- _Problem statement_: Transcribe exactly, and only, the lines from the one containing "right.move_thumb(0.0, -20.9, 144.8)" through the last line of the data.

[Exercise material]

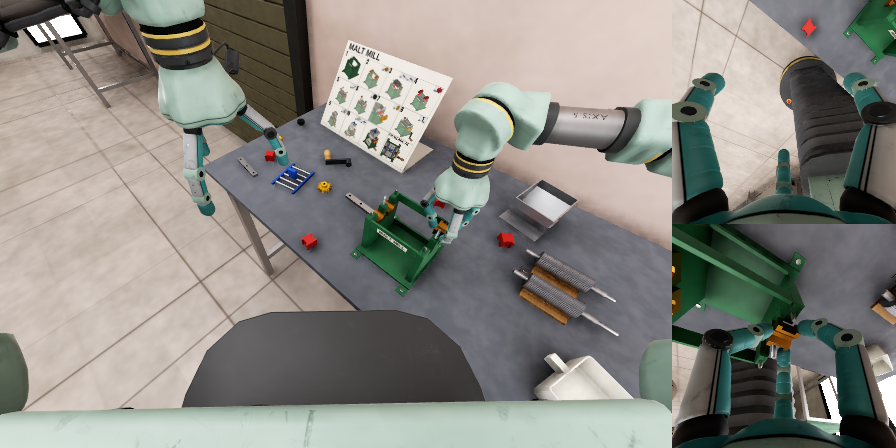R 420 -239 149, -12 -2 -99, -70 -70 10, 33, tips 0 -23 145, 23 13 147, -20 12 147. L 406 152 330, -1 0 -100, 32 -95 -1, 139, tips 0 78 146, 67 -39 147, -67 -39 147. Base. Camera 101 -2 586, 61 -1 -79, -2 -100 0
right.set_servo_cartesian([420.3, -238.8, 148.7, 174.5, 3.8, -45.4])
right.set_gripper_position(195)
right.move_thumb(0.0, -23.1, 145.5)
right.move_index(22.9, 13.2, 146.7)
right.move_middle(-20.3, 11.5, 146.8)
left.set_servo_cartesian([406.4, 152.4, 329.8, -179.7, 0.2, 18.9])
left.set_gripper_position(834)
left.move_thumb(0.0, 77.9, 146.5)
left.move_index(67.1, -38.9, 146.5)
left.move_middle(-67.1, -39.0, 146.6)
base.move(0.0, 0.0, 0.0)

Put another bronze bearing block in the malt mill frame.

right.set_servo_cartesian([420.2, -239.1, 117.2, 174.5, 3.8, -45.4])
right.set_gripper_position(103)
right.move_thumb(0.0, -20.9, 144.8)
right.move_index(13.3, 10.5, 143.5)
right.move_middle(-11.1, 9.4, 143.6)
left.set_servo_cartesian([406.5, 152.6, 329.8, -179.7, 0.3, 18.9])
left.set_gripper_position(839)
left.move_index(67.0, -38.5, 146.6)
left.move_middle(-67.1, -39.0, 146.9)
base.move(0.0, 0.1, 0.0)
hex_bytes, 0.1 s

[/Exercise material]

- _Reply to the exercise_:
right.move_thumb(0.0, -20.9, 144.8)
right.move_index(13.3, 10.5, 143.5)
right.move_middle(-11.1, 9.4, 143.6)
left.set_servo_cartesian([406.5, 152.6, 329.8, -179.7, 0.3, 18.9])
left.set_gripper_position(839)
left.move_index(67.0, -38.5, 146.6)
left.move_middle(-67.1, -39.0, 146.9)
base.move(0.0, 0.1, 0.0)
hex_bytes, 0.1 s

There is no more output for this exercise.